Former Aikawa Detention Center
Ivy-covered concrete walls and a rusting gate enclose an old jailhouse at the top of Aikawa’s historic hillside Kyōmachi neighborhood. Aikawa Detention Center shut down in 1972, having served as a local branch of the Niigata prison system since 1954. Today, it stands empty and silent. Visitors are free to unlatch the bolts at the top and bottom of the door and go inside. The interior is clean and bright, lit by skylights and large windows, yet it feels eerily frozen in time. The concrete hallways and weed-ridden yard are quiet and peaceful. No guards stand outside the security doors, and no inmates pace the tatami-floored cells whose doors lie open and inviting.
The jail’s main detention wing comprises six cells, one of which was reserved for women, in addition to a bath, a kitchen, and a library.
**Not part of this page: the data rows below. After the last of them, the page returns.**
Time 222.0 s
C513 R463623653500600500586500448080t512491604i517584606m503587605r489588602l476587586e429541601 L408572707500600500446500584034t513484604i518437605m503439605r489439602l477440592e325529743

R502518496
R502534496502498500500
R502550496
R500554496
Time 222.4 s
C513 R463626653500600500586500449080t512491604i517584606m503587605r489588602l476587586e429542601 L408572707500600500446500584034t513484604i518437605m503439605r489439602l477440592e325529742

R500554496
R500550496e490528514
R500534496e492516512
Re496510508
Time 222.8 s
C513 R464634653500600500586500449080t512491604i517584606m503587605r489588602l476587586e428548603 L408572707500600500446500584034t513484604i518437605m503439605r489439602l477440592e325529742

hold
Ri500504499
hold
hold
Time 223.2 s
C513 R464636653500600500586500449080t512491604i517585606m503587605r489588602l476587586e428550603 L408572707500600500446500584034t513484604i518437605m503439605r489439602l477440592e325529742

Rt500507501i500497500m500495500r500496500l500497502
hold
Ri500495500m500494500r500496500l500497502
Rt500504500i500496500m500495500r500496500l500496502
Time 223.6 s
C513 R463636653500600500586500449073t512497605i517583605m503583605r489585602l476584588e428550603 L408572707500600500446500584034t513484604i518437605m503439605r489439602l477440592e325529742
Offices and a visitation area are found in the smaller entrance wing. The jail could hold 18 detainees at a time. Most were suspects awaiting the results of their trials, but the kitchen was staffed by convicts. A police station and a courthouse were located nearby.
Few jailhouses of this age and type remain in Japan, and Aikawa Detention Center has been nationally registered as a Tangible Cultural Property. Visitors can linger in the jailhouse as long as they like, provided they lock the front door again when they leave.